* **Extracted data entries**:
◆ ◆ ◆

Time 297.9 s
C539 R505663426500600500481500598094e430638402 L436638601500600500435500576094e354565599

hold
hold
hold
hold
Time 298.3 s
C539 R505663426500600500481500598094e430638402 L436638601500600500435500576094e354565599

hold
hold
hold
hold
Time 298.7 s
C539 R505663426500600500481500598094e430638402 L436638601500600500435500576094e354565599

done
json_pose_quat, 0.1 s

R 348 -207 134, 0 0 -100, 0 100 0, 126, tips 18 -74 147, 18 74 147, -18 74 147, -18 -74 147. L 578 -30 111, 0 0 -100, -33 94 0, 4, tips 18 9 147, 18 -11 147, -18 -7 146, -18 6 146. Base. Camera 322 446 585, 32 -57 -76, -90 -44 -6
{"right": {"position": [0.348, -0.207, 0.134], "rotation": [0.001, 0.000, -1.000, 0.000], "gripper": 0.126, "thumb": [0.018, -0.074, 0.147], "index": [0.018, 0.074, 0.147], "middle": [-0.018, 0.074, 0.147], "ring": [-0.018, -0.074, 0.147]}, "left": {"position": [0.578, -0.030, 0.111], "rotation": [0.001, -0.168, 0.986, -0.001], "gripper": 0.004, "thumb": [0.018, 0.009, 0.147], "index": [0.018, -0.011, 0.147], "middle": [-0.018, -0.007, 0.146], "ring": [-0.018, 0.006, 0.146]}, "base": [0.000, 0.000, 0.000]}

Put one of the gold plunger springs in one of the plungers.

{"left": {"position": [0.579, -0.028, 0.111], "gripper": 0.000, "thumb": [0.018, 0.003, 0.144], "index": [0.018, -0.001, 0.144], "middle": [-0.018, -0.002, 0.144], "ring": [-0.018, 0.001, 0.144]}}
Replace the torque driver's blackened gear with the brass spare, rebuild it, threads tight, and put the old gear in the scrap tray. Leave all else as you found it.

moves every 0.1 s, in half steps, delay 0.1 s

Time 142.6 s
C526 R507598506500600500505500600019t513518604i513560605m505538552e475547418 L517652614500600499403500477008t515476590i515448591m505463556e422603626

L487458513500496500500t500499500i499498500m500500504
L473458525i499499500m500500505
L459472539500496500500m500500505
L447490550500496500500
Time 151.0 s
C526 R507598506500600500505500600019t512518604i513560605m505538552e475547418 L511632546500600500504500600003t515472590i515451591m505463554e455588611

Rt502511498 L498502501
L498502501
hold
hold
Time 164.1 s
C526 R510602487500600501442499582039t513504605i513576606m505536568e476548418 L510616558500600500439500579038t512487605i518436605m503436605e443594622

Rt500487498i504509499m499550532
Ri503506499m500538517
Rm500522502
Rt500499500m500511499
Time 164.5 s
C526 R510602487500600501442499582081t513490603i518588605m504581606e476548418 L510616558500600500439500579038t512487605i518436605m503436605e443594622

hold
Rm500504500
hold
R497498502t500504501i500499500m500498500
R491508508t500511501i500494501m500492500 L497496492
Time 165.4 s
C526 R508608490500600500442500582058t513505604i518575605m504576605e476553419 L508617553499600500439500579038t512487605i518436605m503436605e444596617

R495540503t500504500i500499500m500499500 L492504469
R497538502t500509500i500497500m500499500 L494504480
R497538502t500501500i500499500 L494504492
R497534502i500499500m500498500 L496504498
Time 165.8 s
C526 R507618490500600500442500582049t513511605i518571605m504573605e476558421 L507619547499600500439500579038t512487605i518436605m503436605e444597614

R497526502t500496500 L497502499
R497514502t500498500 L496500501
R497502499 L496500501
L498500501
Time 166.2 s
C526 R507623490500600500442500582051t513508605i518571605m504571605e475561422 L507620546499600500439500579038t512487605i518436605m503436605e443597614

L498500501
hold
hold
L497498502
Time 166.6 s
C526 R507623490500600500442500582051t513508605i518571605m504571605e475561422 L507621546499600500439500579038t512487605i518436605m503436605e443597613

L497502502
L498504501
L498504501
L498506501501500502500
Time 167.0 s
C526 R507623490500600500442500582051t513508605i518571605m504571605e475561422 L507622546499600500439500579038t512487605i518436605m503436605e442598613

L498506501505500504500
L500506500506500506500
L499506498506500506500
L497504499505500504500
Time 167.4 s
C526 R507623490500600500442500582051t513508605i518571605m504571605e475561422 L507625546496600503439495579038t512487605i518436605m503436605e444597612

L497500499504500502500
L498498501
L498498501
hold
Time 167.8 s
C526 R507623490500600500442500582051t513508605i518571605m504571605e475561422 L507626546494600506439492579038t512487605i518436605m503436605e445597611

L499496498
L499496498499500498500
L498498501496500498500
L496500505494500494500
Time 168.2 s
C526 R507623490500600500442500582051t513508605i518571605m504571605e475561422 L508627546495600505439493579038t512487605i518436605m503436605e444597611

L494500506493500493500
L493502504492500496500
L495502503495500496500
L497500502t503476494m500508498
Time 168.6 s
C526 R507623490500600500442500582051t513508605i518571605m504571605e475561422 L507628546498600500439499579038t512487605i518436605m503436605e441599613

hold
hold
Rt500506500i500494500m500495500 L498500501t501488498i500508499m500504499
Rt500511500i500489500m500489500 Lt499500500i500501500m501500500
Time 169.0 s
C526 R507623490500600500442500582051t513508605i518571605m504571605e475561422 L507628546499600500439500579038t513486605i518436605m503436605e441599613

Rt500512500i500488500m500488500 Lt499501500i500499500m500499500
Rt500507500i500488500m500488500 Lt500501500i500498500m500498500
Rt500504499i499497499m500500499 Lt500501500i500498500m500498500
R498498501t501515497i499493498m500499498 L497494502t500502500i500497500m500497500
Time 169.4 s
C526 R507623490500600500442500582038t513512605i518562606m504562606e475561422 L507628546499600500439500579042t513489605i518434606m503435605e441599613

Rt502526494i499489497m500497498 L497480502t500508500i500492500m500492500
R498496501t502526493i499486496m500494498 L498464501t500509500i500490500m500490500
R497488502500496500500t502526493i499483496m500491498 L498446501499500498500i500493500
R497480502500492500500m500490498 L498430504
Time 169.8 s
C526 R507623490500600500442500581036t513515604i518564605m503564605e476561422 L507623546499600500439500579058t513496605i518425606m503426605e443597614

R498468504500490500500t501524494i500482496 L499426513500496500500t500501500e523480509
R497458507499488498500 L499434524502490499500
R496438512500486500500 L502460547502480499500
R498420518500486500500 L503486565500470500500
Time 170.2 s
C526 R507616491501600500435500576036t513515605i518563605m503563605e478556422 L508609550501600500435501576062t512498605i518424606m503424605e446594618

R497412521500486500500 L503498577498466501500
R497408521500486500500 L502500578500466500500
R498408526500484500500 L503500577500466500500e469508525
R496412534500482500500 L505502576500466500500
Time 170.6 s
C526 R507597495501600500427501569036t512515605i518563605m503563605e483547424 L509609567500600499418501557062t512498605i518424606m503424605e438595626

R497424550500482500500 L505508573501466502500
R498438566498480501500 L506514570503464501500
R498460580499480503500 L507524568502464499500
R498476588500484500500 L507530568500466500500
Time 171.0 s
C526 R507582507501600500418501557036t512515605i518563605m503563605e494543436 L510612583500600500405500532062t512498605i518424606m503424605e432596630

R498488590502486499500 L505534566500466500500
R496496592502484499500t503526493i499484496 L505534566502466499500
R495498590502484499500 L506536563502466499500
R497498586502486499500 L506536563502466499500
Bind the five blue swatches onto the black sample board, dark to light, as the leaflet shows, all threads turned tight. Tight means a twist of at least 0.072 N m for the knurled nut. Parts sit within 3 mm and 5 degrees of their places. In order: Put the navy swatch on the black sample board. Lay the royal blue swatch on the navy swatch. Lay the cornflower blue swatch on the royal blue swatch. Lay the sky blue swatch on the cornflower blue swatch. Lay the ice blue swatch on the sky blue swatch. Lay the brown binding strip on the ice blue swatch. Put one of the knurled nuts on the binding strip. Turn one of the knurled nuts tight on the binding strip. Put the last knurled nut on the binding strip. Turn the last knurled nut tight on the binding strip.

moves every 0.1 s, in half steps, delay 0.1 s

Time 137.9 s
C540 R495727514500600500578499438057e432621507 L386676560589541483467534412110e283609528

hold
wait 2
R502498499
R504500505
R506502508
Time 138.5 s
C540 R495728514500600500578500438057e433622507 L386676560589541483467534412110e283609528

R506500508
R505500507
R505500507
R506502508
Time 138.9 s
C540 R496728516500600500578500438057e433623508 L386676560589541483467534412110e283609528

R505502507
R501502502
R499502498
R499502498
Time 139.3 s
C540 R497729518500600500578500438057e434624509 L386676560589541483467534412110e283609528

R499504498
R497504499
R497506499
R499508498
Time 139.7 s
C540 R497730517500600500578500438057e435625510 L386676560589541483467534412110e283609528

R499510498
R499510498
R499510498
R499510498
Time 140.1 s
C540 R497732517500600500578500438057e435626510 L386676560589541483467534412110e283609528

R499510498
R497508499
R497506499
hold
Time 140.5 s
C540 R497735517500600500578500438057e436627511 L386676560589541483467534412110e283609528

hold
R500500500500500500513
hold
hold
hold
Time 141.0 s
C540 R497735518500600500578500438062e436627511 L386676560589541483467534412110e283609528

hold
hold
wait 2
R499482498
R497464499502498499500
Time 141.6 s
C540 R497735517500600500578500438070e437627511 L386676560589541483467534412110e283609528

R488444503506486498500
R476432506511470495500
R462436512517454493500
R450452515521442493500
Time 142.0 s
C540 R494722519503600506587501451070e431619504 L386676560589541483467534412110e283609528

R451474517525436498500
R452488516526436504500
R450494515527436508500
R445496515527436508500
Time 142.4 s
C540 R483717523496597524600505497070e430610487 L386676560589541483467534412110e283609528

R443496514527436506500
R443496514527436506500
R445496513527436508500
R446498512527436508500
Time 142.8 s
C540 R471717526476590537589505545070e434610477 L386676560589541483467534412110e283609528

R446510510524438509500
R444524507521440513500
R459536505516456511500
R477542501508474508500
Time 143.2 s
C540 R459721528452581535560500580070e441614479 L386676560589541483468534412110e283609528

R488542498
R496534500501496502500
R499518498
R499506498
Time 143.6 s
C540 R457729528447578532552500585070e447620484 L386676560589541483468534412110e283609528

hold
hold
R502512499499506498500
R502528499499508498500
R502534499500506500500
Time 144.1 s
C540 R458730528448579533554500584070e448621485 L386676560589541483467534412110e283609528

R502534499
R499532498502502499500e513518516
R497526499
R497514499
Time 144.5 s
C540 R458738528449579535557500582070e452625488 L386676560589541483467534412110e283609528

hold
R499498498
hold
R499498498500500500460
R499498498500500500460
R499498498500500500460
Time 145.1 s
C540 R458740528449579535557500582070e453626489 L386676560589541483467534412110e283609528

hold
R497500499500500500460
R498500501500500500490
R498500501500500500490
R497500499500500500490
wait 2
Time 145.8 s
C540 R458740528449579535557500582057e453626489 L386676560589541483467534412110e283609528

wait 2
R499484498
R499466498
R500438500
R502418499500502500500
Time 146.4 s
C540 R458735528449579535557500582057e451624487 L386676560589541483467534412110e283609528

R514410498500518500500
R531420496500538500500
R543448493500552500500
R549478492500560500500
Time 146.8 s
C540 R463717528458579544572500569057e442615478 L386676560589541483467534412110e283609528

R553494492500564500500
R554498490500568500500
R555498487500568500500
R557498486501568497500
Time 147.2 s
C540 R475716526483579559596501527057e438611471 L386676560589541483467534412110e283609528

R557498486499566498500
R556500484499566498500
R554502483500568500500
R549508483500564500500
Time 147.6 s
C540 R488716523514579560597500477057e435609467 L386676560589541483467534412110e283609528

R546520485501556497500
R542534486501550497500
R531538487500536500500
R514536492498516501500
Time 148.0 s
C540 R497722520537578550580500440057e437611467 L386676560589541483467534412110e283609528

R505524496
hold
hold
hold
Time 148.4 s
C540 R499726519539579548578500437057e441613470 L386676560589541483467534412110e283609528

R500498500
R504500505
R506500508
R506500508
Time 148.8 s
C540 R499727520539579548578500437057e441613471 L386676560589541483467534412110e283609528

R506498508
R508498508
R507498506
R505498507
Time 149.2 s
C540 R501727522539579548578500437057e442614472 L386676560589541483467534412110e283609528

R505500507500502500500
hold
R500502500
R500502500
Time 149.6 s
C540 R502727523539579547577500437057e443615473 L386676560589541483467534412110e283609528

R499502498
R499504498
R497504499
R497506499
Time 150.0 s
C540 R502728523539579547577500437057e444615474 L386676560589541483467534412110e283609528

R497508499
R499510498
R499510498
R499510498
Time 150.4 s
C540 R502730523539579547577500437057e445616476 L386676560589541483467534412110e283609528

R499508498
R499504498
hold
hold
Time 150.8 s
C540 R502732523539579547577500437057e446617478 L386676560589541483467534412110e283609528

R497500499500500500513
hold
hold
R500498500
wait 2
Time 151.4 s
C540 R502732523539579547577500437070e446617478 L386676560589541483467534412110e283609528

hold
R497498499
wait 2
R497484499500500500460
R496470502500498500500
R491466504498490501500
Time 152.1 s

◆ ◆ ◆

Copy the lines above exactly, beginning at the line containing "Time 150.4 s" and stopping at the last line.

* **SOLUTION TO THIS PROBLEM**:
Time 150.4 s
C540 R502730523539579547577500437057e445616476 L386676560589541483467534412110e283609528

R499508498
R499504498
hold
hold
Time 150.8 s
C540 R502732523539579547577500437057e446617478 L386676560589541483467534412110e283609528

R497500499500500500513
hold
hold
R500498500
wait 2
Time 151.4 s
C540 R502732523539579547577500437070e446617478 L386676560589541483467534412110e283609528

hold
R497498499
wait 2
R497484499500500500460
R496470502500498500500
R491466504498490501500
Time 152.1 s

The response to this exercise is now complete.